但中医药在诊疗、预防本病方面有着上述众多优势的同时,在西方医学的冲击下也面临不可忽视的问题[36]:1)辨证标准不完善。中医历史源远流长,中医门派百家争鸣,各医家对其病因病机有着各自的理解和处方思路,有的善用经方,有的善用家传祖方,有的凭借自身长期临床经验而自拟处方,但临床疗效却参差不齐,或好或差,使研究缺乏可参考性。2)疗效判定标准不完善。中医药往往通过对患者临床症状的观察来评定其治疗效果,研究指标单一,缺乏肠镜表现、生活质量及机制的研究。3)患者依从性差。虽然中医药缩短了患者的病程,但本病患者往往需要一定时间的服药疗程,而中药煎煮流程繁琐,携带不方便,口感不佳,储存时间短,均影响患者的依从性,阻碍中医药的疗效及推广应用。4)实验设计方面:①应用药物种类、剂量及治疗疗程缺乏统一标准,动物模型模拟不到位[37]。

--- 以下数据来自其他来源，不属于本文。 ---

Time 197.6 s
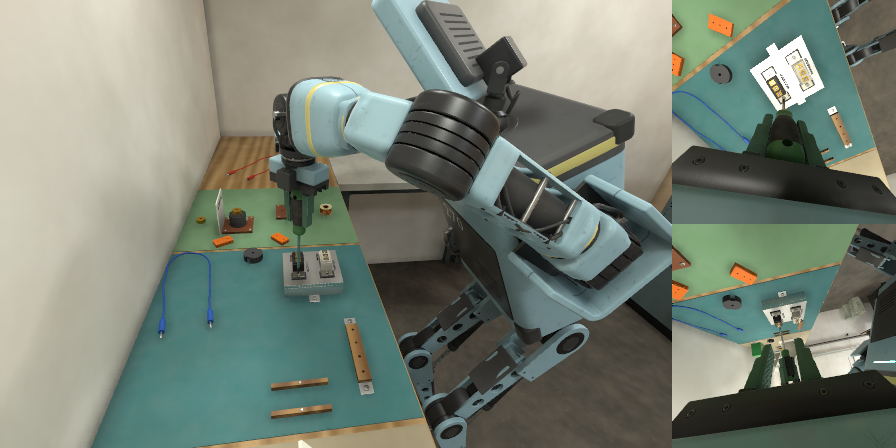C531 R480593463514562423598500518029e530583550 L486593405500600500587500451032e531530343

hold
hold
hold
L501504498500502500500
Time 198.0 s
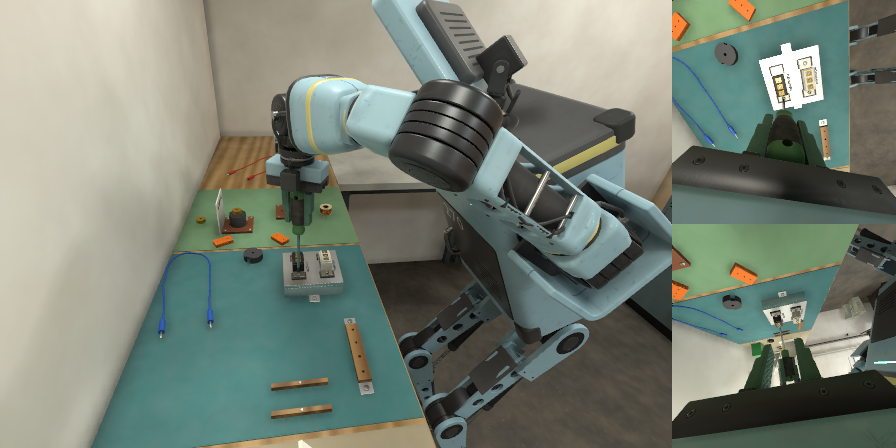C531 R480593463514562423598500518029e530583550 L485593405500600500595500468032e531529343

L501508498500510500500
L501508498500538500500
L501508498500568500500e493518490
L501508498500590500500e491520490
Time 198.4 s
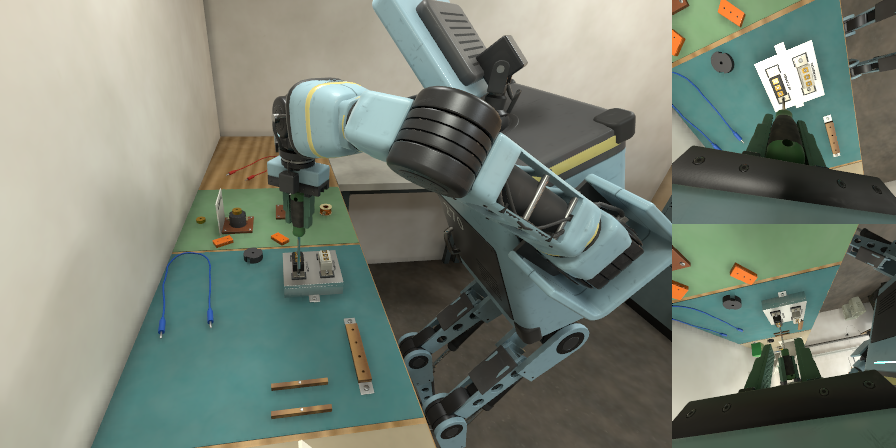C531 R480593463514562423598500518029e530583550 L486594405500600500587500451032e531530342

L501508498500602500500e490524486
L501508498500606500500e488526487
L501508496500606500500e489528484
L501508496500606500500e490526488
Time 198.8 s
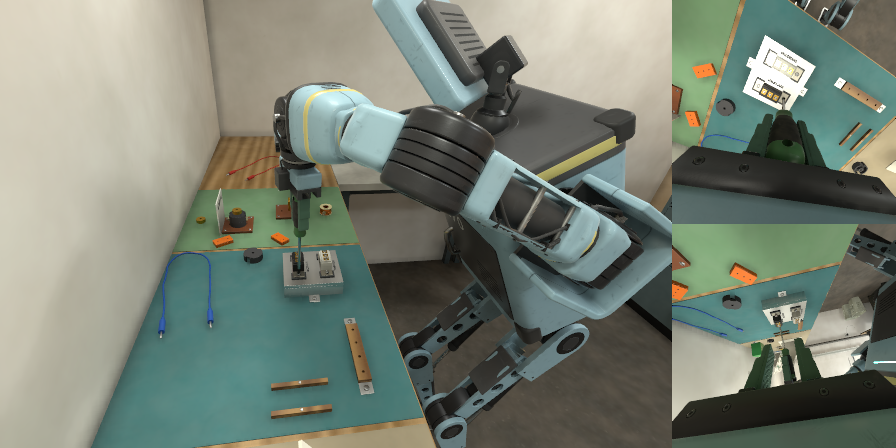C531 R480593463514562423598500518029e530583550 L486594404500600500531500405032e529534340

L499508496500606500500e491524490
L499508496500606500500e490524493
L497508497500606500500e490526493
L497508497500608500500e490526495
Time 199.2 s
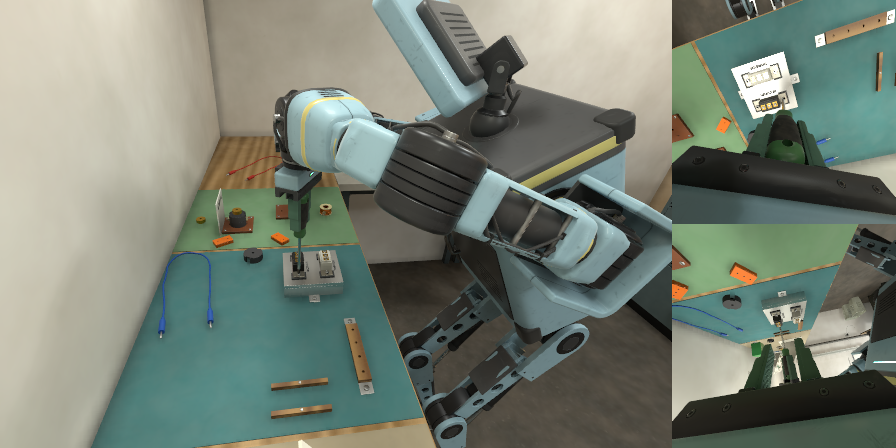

②大多数研究仅针对活动期的治疗,而对患者远期疗效的评估、治疗及随访重视不足,研究时间短,缺乏前瞻性。③缺乏对中医药作用机制的临床及实验研究。以上等种种因素使得中医药面临尴尬的境地,使其取得的疗效缺乏可信度。因此,我们在应用中医药特色理论治疗疾病的同时,还应借助现代医学工具为我所用,改善中药服用口感,提升中药携带方便性,建立符合中医药特色的研究准则:严谨的研究方案,合理的临床实验设计,完善的临床疗效评定准则,多中心合作下的远期随访、治疗等。